Crypto Scams: A technique using SMS and messaging apps is attacking the sector
Crypto scams continue to rise. One technique in particular is spreading more and more, even going so far as to break into users’ phones.
Recipient error as accessor
Crypto scams are never short of inventiveness when it comes to attracting new victims. With an apparent recovery from the crypto crisis, scams are back in business. After using increasingly deadly techniques, even going so far as to use holograms, an invasion appears to be in order.

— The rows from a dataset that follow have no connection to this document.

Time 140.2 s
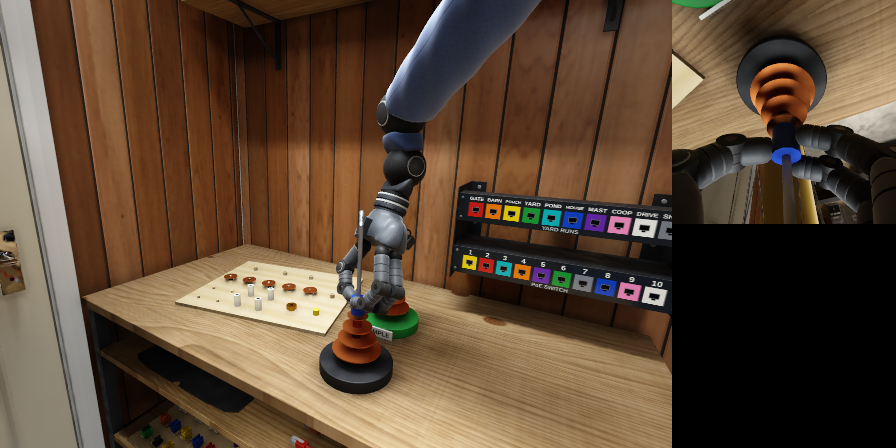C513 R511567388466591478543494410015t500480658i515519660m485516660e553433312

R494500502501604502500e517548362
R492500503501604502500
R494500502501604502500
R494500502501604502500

According to a report from Coinbase, the technique of “slaughtering pigs” is back in vogue. This has already been reported several times via Tinder scams or Facebook chats. The criminal would approach the victim and then, after gaining their trust, offer to continue the conversation on an encrypted messaging service. The victim was then offered to invest in a high-yield crypto project, even to receive the first bonus. The latter made it possible to convince a sometimes cautious individual to invest more later. The money paid actually came from the wallet of the fraudster, who later recovered it by investing his victim.

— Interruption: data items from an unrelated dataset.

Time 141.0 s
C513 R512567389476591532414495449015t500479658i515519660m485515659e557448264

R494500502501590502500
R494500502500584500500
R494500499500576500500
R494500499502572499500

However, a new version of this technique appeared this summer. They usually root on the victim’s phone, and now use simple text messages to reach more and more people. Messaging apps like WhatsApp would also be affected. The strategy is simple: the fraudster sends a completely banal message to the potential victim. Then, claiming it was sent to the wrong recipient, the criminal engages in conversation. Then, day after day, he would try to gain the trust of his interlocutor, until he broached the topic of fake crypto investments. Therefore, it is recommended to be extremely careful if you receive an SMS from an unknown number, including if it claims to have a wrong number.

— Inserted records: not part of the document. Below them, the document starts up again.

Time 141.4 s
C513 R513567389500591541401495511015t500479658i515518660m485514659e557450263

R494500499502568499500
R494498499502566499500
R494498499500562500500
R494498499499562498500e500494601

Users seem to be increasingly concerned about their cryptocurrency
As crypto attacks and scams become the new scourge of the cryptosphere, improving protocols could be one of the industry’s top priorities. A need that has become even greater since users are aware of the risks they face. Some of them became very careful about the safety of their property, even going so far as to point out the slightest fault.
This is, for example, what Coinbase currently has. Already in turmoil after the insider trading case, the platform was sued by a hundred of its customers in Georgia. According to them, account security is not sufficiently ensured. The system that is supposed to protect Coinbase would be weak and would allow hackers to steal the coins very easily. Prosecutors would also pay the price; one, George Katulla, reportedly emptied his crypto wallet in a previous attack. Almost $6,000 would then be stolen, although Coinbase was able to recover some of it.
Contrary to its claims, Coinbase does not properly use standard practices to ensure the security of user accounts. Furthermore, the platform inappropriately and unjustifiably blocks its consumers’ access to their accounts and funds, either for an extended period of time or permanently.
Excerpt from the lawsuit filed against Coinbase.
Following this new legal attack, Coinbase may have to pay at least $5 million in compensation to its disgruntled community.